Gold falls for fifth session in row
On the Comex division of the New York Mercantile Exchange, gold for December delivery traded down 0.13% to $1,112.30 a troy ounce.
Gold fell from one-month highs on Friday after Federal Reserve Chair Janet Yellen kept the door open to a hike in interest rates later this year, sparking a rally in the dollar.
The Fed will likely respond to encouraging data on the U.S.jobs market by tightening before year’s end.
Economists polled by Reuters expect Friday’s nonfarm payrolls report to show USA employers hired 203,000 workers in September, improving from August’s 173,000 increase.
Friday’s moves underscore how United States interest rate expectations have come to dominate trade in the precious metal, which recently appears to have lost its status as a safe-haven, a few analysts say. Though other data showed factory activity in the US Midwest contracted, investors cheered the jobs data, sending the dollar up on hopes of a rate hike this year. The strong vehicle demand is seen as bullish for palladium, though platinum is still suffering after Volkswagen’s emissions scandal last week raised concerns about diesel engine demand.

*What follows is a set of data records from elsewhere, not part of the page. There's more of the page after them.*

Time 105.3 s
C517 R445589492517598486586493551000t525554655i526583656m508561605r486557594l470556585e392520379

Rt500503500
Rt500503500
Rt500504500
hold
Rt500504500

The metal is broadly used in autocatalysts, especially the diesel powered engines.
Even with the sizable early gains, gold is on track to snap a two-week winning streak and log a weekly loss of 1.2%.

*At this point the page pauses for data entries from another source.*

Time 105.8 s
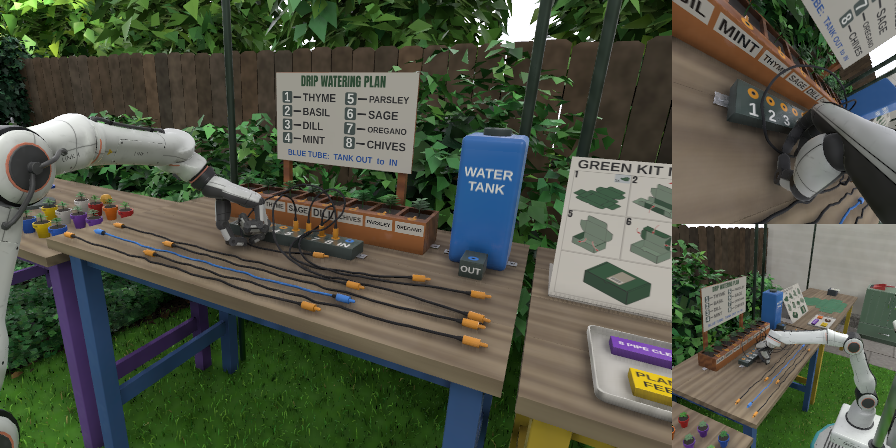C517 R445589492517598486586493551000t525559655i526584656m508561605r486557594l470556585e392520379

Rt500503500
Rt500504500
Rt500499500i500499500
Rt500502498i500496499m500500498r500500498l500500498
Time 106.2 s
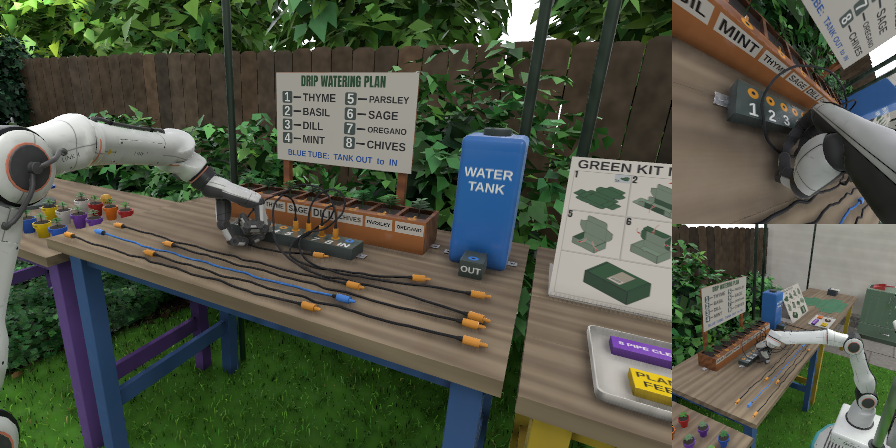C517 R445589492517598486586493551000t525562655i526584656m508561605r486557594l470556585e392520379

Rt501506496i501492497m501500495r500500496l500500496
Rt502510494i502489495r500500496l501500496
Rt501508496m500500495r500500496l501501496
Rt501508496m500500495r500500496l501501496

Decent volume in November and December put options, which give the holder the right to sell at a strike price of US$1,100 an ounce, suggested investors were protecting their downside risk and hedging their new long futures positions, traders said.
Gold may hold above $1,100 in the early part of this quarter before testing the support level of $1,080 as prospects for a rate rise in December loom, according to Howie Lee, an analyst at Phillip Futures Pte in Singapore.
Among other precious metals, silver rose 5.2% to $15.263 an ounce, platinum rose 0.5% to $909.50 and palladium ended up 4.4% at $697.60 an ounce. The metal, used in catalysts for gasoline-powered cars, was set to log its best month since July 2013, up 10 percent, though it was still headed for a narrow quarterly loss.
Platinum prices fell below $900 an ounce on Tuesday for the first time since January 2009, hurt by fears that the Volkswagen emissions scandal would cut demand from carmakers and perceptions that the market remains oversupplied.